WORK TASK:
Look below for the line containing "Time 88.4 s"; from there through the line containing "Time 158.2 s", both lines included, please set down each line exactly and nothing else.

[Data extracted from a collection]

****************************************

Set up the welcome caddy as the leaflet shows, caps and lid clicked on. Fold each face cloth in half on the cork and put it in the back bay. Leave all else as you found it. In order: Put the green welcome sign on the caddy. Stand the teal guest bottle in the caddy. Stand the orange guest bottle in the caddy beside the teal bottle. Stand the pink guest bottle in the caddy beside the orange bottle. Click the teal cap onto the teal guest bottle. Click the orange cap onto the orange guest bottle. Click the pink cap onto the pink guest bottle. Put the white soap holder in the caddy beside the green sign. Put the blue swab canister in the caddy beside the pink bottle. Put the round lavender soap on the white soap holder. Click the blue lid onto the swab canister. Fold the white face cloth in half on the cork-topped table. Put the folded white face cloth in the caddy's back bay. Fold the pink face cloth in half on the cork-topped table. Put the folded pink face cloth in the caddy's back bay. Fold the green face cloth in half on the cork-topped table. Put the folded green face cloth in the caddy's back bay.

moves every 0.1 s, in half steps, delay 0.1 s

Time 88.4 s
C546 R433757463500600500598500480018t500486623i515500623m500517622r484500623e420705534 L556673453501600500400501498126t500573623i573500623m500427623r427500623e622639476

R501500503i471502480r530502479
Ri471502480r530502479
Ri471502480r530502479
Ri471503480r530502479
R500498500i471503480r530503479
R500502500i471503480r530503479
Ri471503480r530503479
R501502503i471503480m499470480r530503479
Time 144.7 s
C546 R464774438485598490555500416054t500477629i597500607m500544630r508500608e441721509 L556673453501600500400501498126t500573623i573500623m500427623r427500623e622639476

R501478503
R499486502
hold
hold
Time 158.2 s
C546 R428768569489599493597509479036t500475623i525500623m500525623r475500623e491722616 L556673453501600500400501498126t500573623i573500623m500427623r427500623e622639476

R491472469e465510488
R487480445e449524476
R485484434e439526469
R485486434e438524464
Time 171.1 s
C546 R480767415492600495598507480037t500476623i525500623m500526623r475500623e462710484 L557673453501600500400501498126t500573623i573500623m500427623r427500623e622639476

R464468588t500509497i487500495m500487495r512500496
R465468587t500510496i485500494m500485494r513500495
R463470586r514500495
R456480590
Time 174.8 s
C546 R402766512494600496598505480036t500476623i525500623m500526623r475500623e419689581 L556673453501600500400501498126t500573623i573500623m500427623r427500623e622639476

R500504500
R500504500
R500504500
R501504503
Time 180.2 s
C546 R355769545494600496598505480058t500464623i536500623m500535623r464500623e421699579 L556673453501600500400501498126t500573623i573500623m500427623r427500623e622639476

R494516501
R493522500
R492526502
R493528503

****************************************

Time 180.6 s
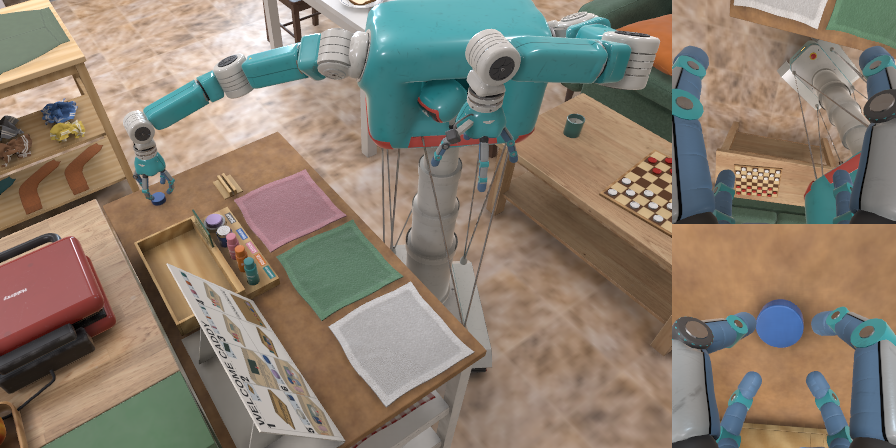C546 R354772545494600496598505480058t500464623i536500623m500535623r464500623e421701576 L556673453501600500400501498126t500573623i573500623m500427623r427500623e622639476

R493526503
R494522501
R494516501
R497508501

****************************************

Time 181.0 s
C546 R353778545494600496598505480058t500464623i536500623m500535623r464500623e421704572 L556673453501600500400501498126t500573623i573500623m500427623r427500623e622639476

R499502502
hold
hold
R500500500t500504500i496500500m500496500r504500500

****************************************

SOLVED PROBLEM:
Time 88.4 s
C546 R433757463500600500598500480018t500486623i515500623m500517622r484500623e420705534 L556673453501600500400501498126t500573623i573500623m500427623r427500623e622639476

R501500503i471502480r530502479
Ri471502480r530502479
Ri471502480r530502479
Ri471503480r530502479
R500498500i471503480r530503479
R500502500i471503480r530503479
Ri471503480r530503479
R501502503i471503480m499470480r530503479
Time 144.7 s
C546 R464774438485598490555500416054t500477629i597500607m500544630r508500608e441721509 L556673453501600500400501498126t500573623i573500623m500427623r427500623e622639476

R501478503
R499486502
hold
hold
Time 158.2 s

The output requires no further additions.